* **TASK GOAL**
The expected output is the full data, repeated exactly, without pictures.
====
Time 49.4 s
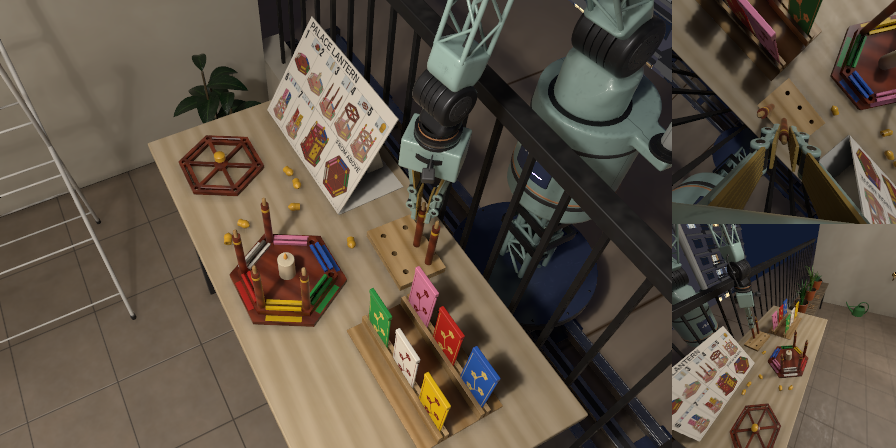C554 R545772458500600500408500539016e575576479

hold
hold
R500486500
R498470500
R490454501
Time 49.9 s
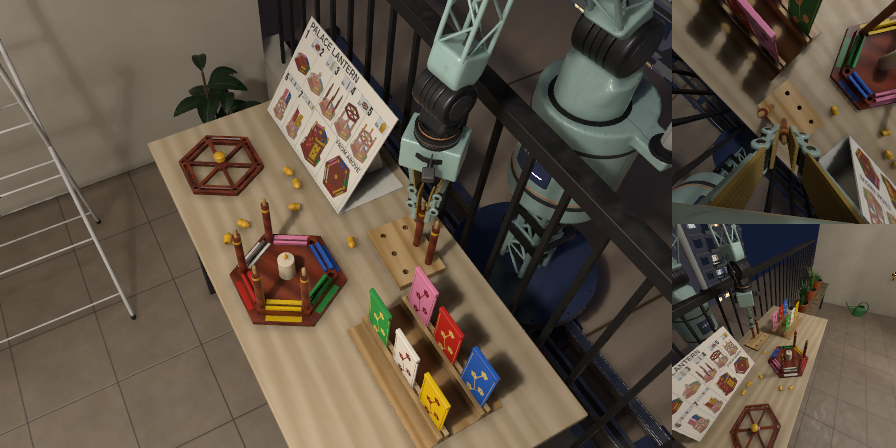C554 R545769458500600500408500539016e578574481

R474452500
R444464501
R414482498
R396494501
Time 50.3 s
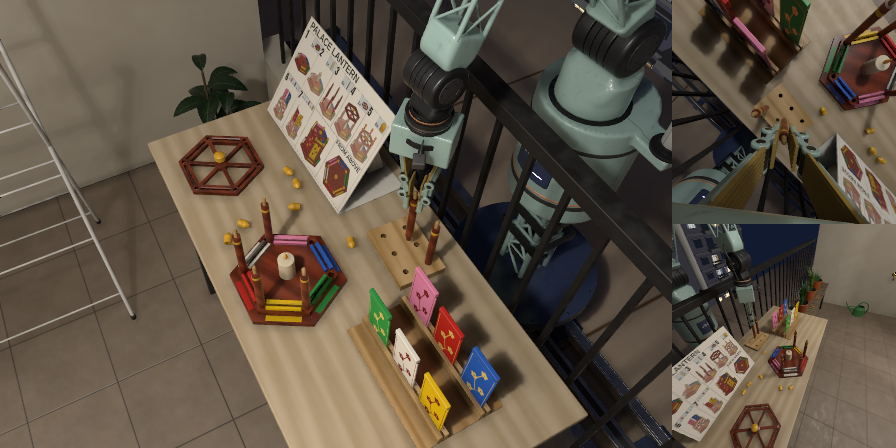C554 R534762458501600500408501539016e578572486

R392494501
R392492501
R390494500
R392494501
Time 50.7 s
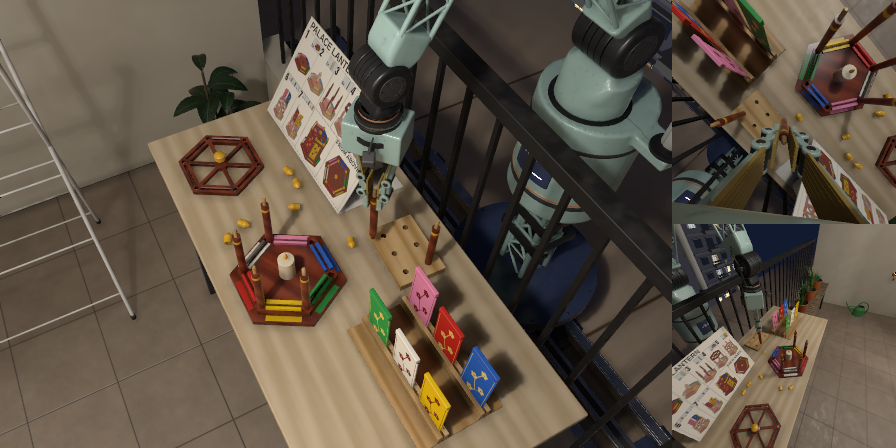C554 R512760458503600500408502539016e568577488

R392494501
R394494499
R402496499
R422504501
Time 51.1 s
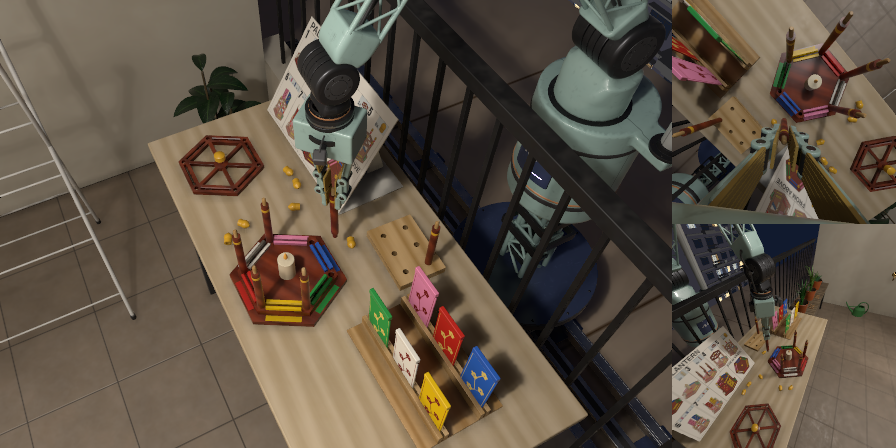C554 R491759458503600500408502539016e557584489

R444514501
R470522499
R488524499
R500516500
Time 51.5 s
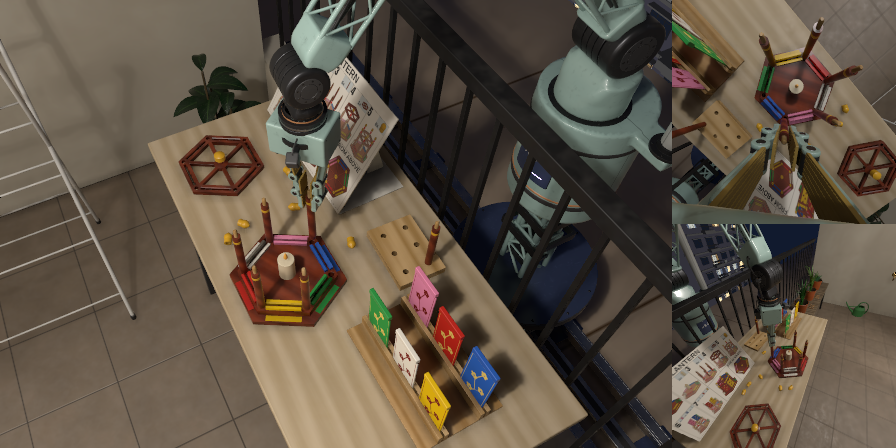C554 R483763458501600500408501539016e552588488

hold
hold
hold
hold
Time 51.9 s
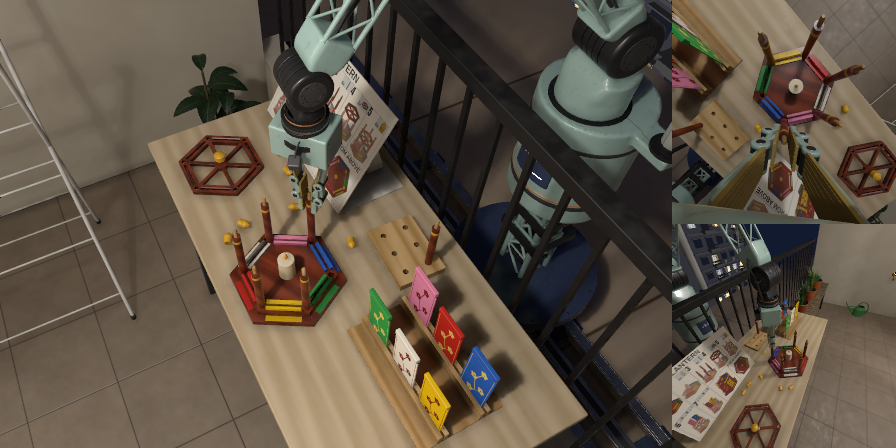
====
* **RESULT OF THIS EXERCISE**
Time 49.4 s
C554 R545772458500600500408500539016e575576479

hold
hold
R500486500
R498470500
R490454501
Time 49.9 s
C554 R545769458500600500408500539016e578574481

R474452500
R444464501
R414482498
R396494501
Time 50.3 s
C554 R534762458501600500408501539016e578572486

R392494501
R392492501
R390494500
R392494501
Time 50.7 s
C554 R512760458503600500408502539016e568577488

R392494501
R394494499
R402496499
R422504501
Time 51.1 s
C554 R491759458503600500408502539016e557584489

R444514501
R470522499
R488524499
R500516500
Time 51.5 s
C554 R483763458501600500408501539016e552588488

hold
hold
hold
hold
Time 51.9 s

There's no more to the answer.